Van Etten continues to grieve both the loss of her lover and the version of herself that loved him throughout Remind Me Tomorrow. This motif is most present on “No One’s Easy to Love,” adrift from the melodic territory Van Etten pioneered. Gone are her acoustic riffs and songs you can study to. With this track, Van Etten enters into the domain of artists like St. Vincent, where sonic dissonance serves to challenge the listener. “No One’s Easy to Love” sounds heavy. Listening is painful in the best possible way. Your ears don’t know whether to cling to the spiky drum beat or Van Etten’s voice, putting the listener in her place as she spurns her significant other.

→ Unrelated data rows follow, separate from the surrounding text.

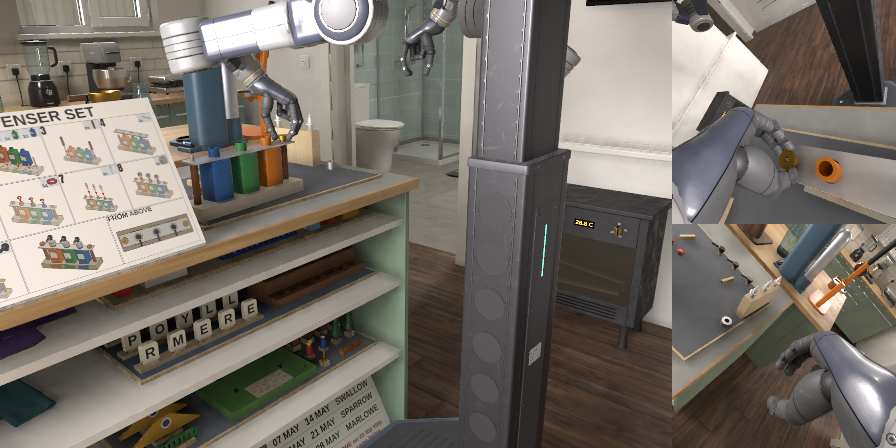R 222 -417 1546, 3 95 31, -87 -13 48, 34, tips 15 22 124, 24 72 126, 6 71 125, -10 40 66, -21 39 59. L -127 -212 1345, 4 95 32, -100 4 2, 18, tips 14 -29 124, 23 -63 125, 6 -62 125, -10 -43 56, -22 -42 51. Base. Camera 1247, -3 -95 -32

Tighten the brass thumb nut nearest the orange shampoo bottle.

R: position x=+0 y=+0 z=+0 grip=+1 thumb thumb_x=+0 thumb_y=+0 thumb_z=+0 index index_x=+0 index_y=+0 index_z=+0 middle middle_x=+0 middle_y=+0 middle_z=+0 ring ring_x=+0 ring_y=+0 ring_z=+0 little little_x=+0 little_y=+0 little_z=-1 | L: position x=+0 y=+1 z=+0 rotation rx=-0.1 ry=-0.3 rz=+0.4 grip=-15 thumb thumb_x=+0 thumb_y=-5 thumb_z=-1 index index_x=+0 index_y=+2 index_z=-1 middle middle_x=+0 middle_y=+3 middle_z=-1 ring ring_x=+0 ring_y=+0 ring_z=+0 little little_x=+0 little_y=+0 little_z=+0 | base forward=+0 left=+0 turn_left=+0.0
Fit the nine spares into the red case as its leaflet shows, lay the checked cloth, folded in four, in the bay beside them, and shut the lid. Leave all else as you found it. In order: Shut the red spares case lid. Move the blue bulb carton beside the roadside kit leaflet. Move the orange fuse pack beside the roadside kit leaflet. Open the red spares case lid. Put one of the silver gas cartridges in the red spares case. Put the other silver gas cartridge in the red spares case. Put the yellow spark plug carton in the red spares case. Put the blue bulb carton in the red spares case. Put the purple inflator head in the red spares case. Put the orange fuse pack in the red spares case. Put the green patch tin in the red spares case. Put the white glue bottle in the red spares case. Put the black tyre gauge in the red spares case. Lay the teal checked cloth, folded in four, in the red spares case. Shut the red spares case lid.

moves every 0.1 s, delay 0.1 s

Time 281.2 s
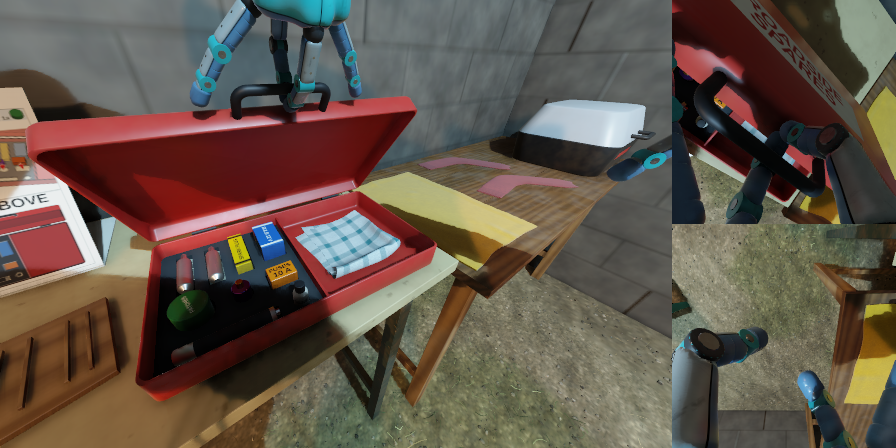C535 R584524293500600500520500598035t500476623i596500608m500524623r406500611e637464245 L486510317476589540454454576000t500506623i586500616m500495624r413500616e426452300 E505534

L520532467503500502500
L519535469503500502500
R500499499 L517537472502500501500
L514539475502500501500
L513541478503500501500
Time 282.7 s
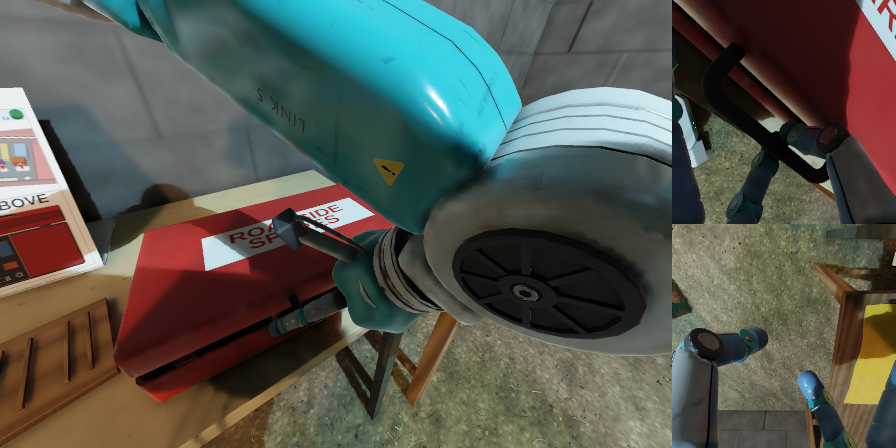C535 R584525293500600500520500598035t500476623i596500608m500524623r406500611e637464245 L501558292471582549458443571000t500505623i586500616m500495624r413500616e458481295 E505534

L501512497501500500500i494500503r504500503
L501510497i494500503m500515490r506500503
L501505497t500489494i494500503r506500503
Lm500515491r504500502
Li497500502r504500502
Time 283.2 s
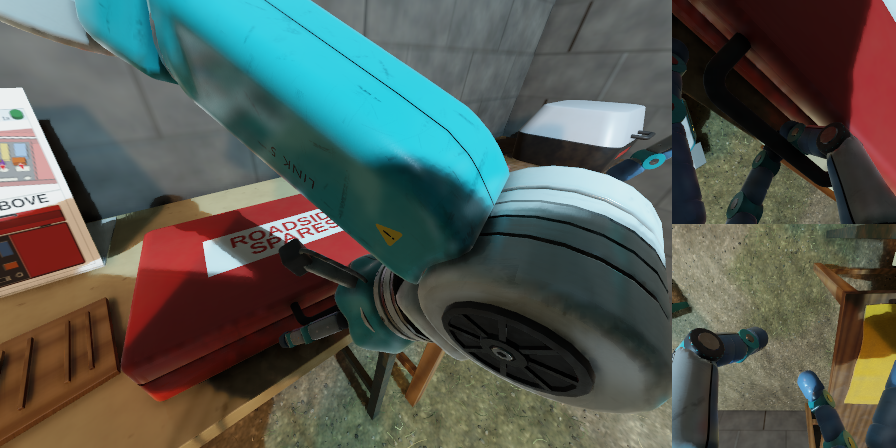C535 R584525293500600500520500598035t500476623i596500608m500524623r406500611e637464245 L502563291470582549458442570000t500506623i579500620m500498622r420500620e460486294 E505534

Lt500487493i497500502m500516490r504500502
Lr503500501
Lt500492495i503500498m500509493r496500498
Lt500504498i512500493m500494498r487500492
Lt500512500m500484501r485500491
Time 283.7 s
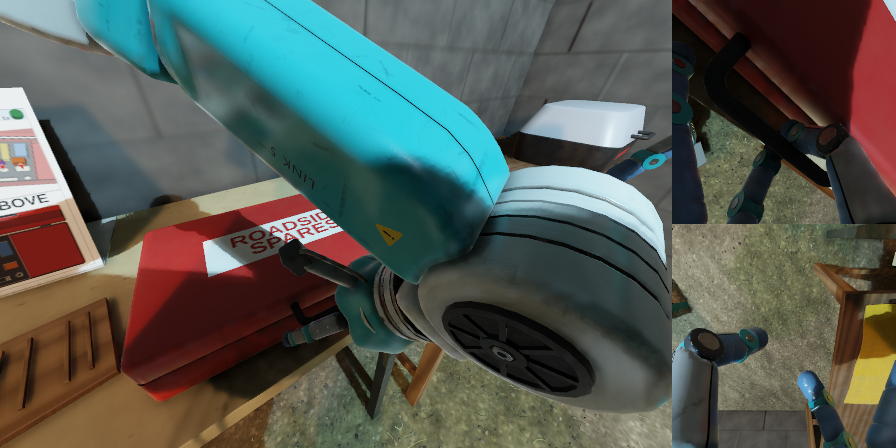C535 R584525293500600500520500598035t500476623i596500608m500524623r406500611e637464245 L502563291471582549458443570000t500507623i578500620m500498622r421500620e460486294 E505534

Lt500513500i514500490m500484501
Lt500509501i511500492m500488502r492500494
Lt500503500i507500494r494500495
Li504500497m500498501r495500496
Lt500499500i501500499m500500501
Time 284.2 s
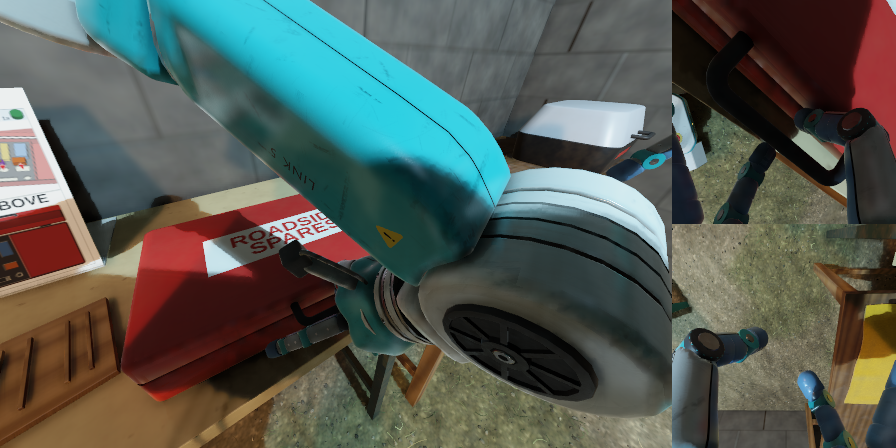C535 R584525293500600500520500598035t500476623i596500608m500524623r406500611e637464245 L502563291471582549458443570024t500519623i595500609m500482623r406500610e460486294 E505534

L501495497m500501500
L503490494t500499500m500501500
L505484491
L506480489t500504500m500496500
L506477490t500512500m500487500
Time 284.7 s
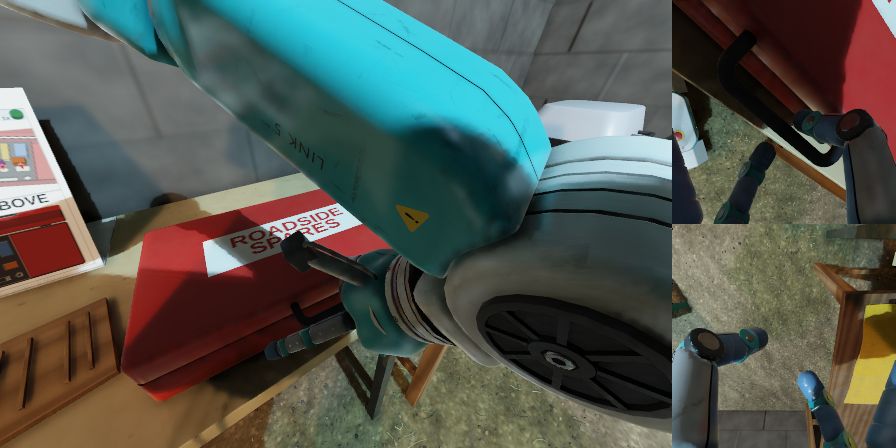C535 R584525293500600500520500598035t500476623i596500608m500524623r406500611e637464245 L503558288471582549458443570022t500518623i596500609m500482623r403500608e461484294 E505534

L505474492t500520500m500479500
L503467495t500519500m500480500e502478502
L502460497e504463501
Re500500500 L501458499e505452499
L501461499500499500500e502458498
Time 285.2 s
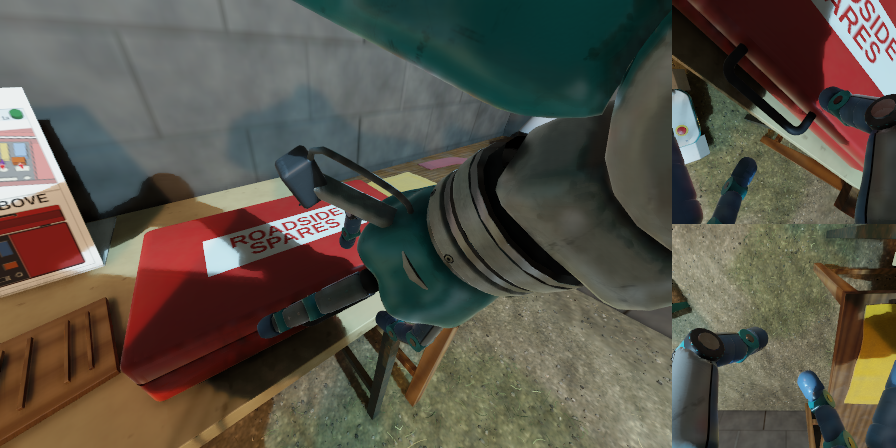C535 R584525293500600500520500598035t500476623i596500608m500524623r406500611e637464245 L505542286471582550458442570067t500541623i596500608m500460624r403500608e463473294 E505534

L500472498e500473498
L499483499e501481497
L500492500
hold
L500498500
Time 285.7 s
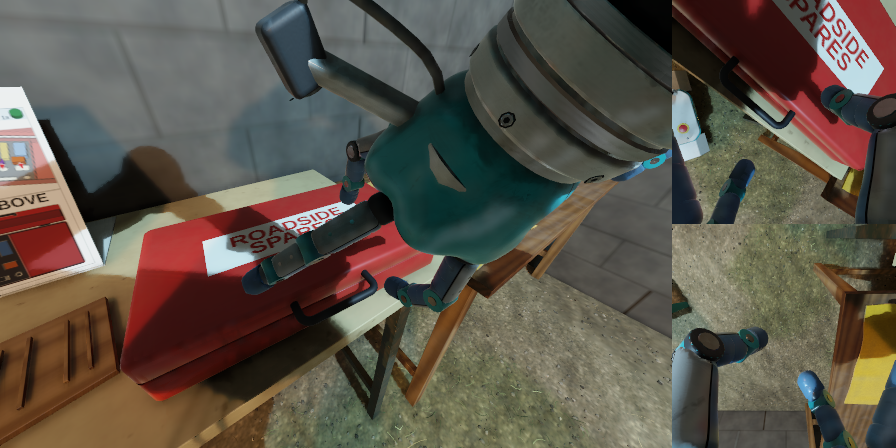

However, Van Etten shines most on songs like “Comeback Kid” and “Seventeen,” which distill pure nostalgia to create sonic memories. “Comeback Kid” crescendos like an '80s teen movie. It sounds like John Bender raising his fist at the end of The Breakfast Club or Veronica Sawyer covered in soot, smoking a cigarette, in the final shot of Heathers. Van Etten meant this, describing the song as that feeling she gets when she goes “back home... [and sits] in the bedroom where [she] grew up, with all these memories” surrounding her.
Van Etten continues to pair sounds of her adolescence with Remind Me Tomorrow’s most potent realization — every iteration of yourself is ephemeral. “Seventeen,” the album’s crown jewel of a single, represents exactly that. In it, Van Etten’s voice takes on a sandpaper texture that works in tandem with the song’s auditory image, one of Van Etten pleading with her younger self to give into inevitable change without losing her spark. The song’s video depicts this with sepia film–tinted, melding images of a young Van Etten in suburban and urban playgrounds with her contemporary self.
Overall, Remind Me Tomorrow serves as Van Etten’s personal manifesto, a message to herself to keep continuing through a tumultuous past, a cluttered present, and an uncharted future. It’s raw and unedited, with each song extending well towards the five minute mark. Clearly, Van Etten has a lot to say, and we should all listen.